Does that imply an unstable, if not de-stabilizing, relativism? Not if we understand how relativity is not as such relativism, neither in physics nor in the growing singularity of planetary humanity. It is said that our population will top out at around 9 billion, as the carrying capacity of the planet is more or less determinable. Increasingly reliable predictions about our planetary future create an “Is” that implies an “Ought,” such that a singularity of The Conversation may increasingly embody the better arguments. Thirty years ago, James Lovelock’s hermeneutic of “Gaia” was considered eccentric. Now, Gaia theory is a branch of environmental studies in leading universities. The university itself is an increasingly singular, planetary organon. The multi-domainality of specialties lives globally. The future of philosophy, in Habermas’ sense of this (now over 30 years of age), is embodied in an evolving globality of inquiry—evolving mentability, I like to say. The “extended mind” is now a mainstream topic of cognitive science, and the material locus of the extension is one hyperNetted planet in a solar system younger than most others. The mental locus belongs to minds, which are literally made of individual, embodied comprehensions.

So, characterization of our singularity—ultimately imaginative in each instance—is also ultimately a generative profusion of variably-fitting constellations of characterization that may gain no voice (and die away) or gain variably-selective advantage in a generativity of our commonwealth of activity that tends to advance us, amid all our muddling.
That’s quite a strident statement, aptly deleted from the archive of postings supposedly on Habermas “as text, influence, adversary, exemplar.”

A lot can be said about that, obviously. I wouldn’t write that posting today (a mere two weeks later). It wasn’t a deliberate essay. I wrote more or less in the moment, then posted it to I-don’t-know-how-many (there are presently 221 subscribers and some 25 addresses bouncing; so, that makes about 195 sufferers.)

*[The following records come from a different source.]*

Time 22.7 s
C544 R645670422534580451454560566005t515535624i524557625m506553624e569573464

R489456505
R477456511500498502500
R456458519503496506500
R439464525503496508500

And a lot can be said about a calling of universities to contribute to “evolutionary engineering,” an intentionally-provocative rubric that covertly anticipates an extended discussion about the realism of social evolution, such as the engineering of development expressed in the “12 pillar” evaluation model of the World Economic Forum (and here’s a detailed discussion from 2010; also here's all 114 factors that make up the 12-pillar model) of the WEF Global Competitiveness Report.

It’s good to bear in mind that a philosophical pragmatism’s bridging of idealism and realism is (or should want to be) really realistic. Yet, also important to realize is that the bridging is ultimately philosophical, implying questions about what that can be after metaphysicalism (i.e., the evolutionary anthropology of onto-theological rhetoric?).

Though this blog was initiated today, Dec. 10, 2010, it will increasingly incorporate earlier material on Habermas (probably revised and noted as revised, but keeping original dates) going back to summer, 1997 (Aug. 24, to be exact), as well as the more-deliberative postings from the Yahoo! Groups site (cleaned up and revised), which can be made (I hope) into an integrated view of Habermas’s work.